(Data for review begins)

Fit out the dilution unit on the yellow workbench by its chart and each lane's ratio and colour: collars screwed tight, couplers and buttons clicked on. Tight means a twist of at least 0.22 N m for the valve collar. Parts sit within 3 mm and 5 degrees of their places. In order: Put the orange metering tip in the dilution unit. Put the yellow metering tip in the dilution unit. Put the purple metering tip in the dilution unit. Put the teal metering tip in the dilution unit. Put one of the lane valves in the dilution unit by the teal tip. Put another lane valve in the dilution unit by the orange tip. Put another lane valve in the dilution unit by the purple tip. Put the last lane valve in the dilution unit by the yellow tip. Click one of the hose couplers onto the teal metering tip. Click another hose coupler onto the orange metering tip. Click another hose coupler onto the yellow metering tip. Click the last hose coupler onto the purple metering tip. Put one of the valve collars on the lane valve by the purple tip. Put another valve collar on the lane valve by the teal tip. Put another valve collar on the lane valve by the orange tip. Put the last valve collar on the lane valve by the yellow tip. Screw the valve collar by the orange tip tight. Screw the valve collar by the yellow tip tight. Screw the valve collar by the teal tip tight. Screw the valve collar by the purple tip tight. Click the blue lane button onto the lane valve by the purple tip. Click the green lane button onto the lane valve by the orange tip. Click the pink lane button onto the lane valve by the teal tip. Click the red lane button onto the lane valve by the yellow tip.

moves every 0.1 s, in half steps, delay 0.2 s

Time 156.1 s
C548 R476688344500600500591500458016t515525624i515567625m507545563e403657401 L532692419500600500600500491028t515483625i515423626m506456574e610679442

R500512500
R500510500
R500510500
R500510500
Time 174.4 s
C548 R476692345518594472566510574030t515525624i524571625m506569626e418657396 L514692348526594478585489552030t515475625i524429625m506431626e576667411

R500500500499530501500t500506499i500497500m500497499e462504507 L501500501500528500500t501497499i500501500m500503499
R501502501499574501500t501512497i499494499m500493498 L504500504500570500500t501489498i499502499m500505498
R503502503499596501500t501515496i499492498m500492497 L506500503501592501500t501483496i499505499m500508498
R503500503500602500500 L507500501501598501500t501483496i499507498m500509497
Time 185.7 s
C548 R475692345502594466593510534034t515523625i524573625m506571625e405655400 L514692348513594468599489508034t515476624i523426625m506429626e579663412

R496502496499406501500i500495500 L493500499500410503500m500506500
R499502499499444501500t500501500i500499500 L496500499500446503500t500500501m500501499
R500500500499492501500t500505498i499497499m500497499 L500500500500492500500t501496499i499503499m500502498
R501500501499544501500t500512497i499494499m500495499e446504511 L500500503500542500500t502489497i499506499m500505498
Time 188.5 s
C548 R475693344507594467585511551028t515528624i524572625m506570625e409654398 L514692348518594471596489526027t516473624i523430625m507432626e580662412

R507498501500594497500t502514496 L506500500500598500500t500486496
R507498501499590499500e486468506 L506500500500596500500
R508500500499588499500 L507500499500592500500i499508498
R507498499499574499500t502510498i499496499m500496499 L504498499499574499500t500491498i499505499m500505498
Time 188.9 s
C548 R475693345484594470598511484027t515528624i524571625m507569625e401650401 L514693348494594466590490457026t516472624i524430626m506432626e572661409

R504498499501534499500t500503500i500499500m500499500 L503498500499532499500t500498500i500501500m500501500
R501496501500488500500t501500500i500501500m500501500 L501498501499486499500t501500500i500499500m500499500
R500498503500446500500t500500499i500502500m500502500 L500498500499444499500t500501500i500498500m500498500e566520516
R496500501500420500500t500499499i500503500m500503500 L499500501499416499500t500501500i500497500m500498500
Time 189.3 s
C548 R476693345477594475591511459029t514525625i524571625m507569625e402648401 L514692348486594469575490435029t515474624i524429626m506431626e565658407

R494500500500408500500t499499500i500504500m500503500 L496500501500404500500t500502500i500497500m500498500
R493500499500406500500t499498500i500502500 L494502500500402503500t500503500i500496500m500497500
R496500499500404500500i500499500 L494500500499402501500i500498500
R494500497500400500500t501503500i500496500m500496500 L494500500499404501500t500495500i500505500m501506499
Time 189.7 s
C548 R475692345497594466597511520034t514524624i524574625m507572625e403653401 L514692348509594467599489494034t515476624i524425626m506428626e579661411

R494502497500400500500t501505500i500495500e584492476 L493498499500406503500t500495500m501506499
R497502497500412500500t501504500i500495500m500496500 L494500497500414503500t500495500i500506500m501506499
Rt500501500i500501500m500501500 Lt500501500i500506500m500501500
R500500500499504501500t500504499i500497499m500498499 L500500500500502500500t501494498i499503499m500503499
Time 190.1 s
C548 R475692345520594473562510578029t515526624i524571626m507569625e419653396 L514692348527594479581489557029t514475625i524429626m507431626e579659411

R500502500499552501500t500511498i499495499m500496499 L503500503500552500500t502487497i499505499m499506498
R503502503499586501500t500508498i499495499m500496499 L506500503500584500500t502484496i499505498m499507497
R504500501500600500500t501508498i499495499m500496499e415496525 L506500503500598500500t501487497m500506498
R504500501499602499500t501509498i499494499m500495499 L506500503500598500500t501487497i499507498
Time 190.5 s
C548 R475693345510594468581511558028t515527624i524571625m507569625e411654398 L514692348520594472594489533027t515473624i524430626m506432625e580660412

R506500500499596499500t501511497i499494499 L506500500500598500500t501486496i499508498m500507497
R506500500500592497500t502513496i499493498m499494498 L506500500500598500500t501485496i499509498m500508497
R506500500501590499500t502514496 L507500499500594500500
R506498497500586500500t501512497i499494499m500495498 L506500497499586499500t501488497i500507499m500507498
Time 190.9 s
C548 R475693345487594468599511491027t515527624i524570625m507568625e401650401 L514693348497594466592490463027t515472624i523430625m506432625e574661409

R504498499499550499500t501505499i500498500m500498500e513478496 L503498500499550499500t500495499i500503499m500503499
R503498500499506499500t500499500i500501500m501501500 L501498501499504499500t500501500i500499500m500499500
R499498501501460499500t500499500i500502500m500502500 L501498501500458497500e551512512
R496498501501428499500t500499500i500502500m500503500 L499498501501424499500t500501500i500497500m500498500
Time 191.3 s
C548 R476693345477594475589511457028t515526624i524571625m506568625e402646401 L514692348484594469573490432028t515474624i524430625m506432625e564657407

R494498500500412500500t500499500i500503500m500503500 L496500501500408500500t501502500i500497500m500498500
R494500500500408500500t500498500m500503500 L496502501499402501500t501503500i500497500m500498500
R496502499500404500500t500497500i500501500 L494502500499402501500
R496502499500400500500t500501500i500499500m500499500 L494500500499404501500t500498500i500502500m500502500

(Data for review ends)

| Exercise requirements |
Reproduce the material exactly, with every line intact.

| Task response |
Fit out the dilution unit on the yellow workbench by its chart and each lane's ratio and colour: collars screwed tight, couplers and buttons clicked on. Tight means a twist of at least 0.22 N m for the valve collar. Parts sit within 3 mm and 5 degrees of their places. In order: Put the orange metering tip in the dilution unit. Put the yellow metering tip in the dilution unit. Put the purple metering tip in the dilution unit. Put the teal metering tip in the dilution unit. Put one of the lane valves in the dilution unit by the teal tip. Put another lane valve in the dilution unit by the orange tip. Put another lane valve in the dilution unit by the purple tip. Put the last lane valve in the dilution unit by the yellow tip. Click one of the hose couplers onto the teal metering tip. Click another hose coupler onto the orange metering tip. Click another hose coupler onto the yellow metering tip. Click the last hose coupler onto the purple metering tip. Put one of the valve collars on the lane valve by the purple tip. Put another valve collar on the lane valve by the teal tip. Put another valve collar on the lane valve by the orange tip. Put the last valve collar on the lane valve by the yellow tip. Screw the valve collar by the orange tip tight. Screw the valve collar by the yellow tip tight. Screw the valve collar by the teal tip tight. Screw the valve collar by the purple tip tight. Click the blue lane button onto the lane valve by the purple tip. Click the green lane button onto the lane valve by the orange tip. Click the pink lane button onto the lane valve by the teal tip. Click the red lane button onto the lane valve by the yellow tip.

moves every 0.1 s, in half steps, delay 0.2 s

Time 156.1 s
C548 R476688344500600500591500458016t515525624i515567625m507545563e403657401 L532692419500600500600500491028t515483625i515423626m506456574e610679442

R500512500
R500510500
R500510500
R500510500
Time 174.4 s
C548 R476692345518594472566510574030t515525624i524571625m506569626e418657396 L514692348526594478585489552030t515475625i524429625m506431626e576667411

R500500500499530501500t500506499i500497500m500497499e462504507 L501500501500528500500t501497499i500501500m500503499
R501502501499574501500t501512497i499494499m500493498 L504500504500570500500t501489498i499502499m500505498
R503502503499596501500t501515496i499492498m500492497 L506500503501592501500t501483496i499505499m500508498
R503500503500602500500 L507500501501598501500t501483496i499507498m500509497
Time 185.7 s
C548 R475692345502594466593510534034t515523625i524573625m506571625e405655400 L514692348513594468599489508034t515476624i523426625m506429626e579663412

R496502496499406501500i500495500 L493500499500410503500m500506500
R499502499499444501500t500501500i500499500 L496500499500446503500t500500501m500501499
R500500500499492501500t500505498i499497499m500497499 L500500500500492500500t501496499i499503499m500502498
R501500501499544501500t500512497i499494499m500495499e446504511 L500500503500542500500t502489497i499506499m500505498
Time 188.5 s
C548 R475693344507594467585511551028t515528624i524572625m506570625e409654398 L514692348518594471596489526027t516473624i523430625m507432626e580662412

R507498501500594497500t502514496 L506500500500598500500t500486496
R507498501499590499500e486468506 L506500500500596500500
R508500500499588499500 L507500499500592500500i499508498
R507498499499574499500t502510498i499496499m500496499 L504498499499574499500t500491498i499505499m500505498
Time 188.9 s
C548 R475693345484594470598511484027t515528624i524571625m507569625e401650401 L514693348494594466590490457026t516472624i524430626m506432626e572661409

R504498499501534499500t500503500i500499500m500499500 L503498500499532499500t500498500i500501500m500501500
R501496501500488500500t501500500i500501500m500501500 L501498501499486499500t501500500i500499500m500499500
R500498503500446500500t500500499i500502500m500502500 L500498500499444499500t500501500i500498500m500498500e566520516
R496500501500420500500t500499499i500503500m500503500 L499500501499416499500t500501500i500497500m500498500
Time 189.3 s
C548 R476693345477594475591511459029t514525625i524571625m507569625e402648401 L514692348486594469575490435029t515474624i524429626m506431626e565658407

R494500500500408500500t499499500i500504500m500503500 L496500501500404500500t500502500i500497500m500498500
R493500499500406500500t499498500i500502500 L494502500500402503500t500503500i500496500m500497500
R496500499500404500500i500499500 L494500500499402501500i500498500
R494500497500400500500t501503500i500496500m500496500 L494500500499404501500t500495500i500505500m501506499
Time 189.7 s
C548 R475692345497594466597511520034t514524624i524574625m507572625e403653401 L514692348509594467599489494034t515476624i524425626m506428626e579661411

R494502497500400500500t501505500i500495500e584492476 L493498499500406503500t500495500m501506499
R497502497500412500500t501504500i500495500m500496500 L494500497500414503500t500495500i500506500m501506499
Rt500501500i500501500m500501500 Lt500501500i500506500m500501500
R500500500499504501500t500504499i500497499m500498499 L500500500500502500500t501494498i499503499m500503499
Time 190.1 s
C548 R475692345520594473562510578029t515526624i524571626m507569625e419653396 L514692348527594479581489557029t514475625i524429626m507431626e579659411

R500502500499552501500t500511498i499495499m500496499 L503500503500552500500t502487497i499505499m499506498
R503502503499586501500t500508498i499495499m500496499 L506500503500584500500t502484496i499505498m499507497
R504500501500600500500t501508498i499495499m500496499e415496525 L506500503500598500500t501487497m500506498
R504500501499602499500t501509498i499494499m500495499 L506500503500598500500t501487497i499507498
Time 190.5 s
C548 R475693345510594468581511558028t515527624i524571625m507569625e411654398 L514692348520594472594489533027t515473624i524430626m506432625e580660412

R506500500499596499500t501511497i499494499 L506500500500598500500t501486496i499508498m500507497
R506500500500592497500t502513496i499493498m499494498 L506500500500598500500t501485496i499509498m500508497
R506500500501590499500t502514496 L507500499500594500500
R506498497500586500500t501512497i499494499m500495498 L506500497499586499500t501488497i500507499m500507498
Time 190.9 s
C548 R475693345487594468599511491027t515527624i524570625m507568625e401650401 L514693348497594466592490463027t515472624i523430625m506432625e574661409

R504498499499550499500t501505499i500498500m500498500e513478496 L503498500499550499500t500495499i500503499m500503499
R503498500499506499500t500499500i500501500m501501500 L501498501499504499500t500501500i500499500m500499500
R499498501501460499500t500499500i500502500m500502500 L501498501500458497500e551512512
R496498501501428499500t500499500i500502500m500503500 L499498501501424499500t500501500i500497500m500498500
Time 191.3 s
C548 R476693345477594475589511457028t515526624i524571625m506568625e402646401 L514692348484594469573490432028t515474624i524430625m506432625e564657407

R494498500500412500500t500499500i500503500m500503500 L496500501500408500500t501502500i500497500m500498500
R494500500500408500500t500498500m500503500 L496502501499402501500t501503500i500497500m500498500
R496502499500404500500t500497500i500501500 L494502500499402501500
R496502499500400500500t500501500i500499500m500499500 L494500500499404501500t500498500i500502500m500502500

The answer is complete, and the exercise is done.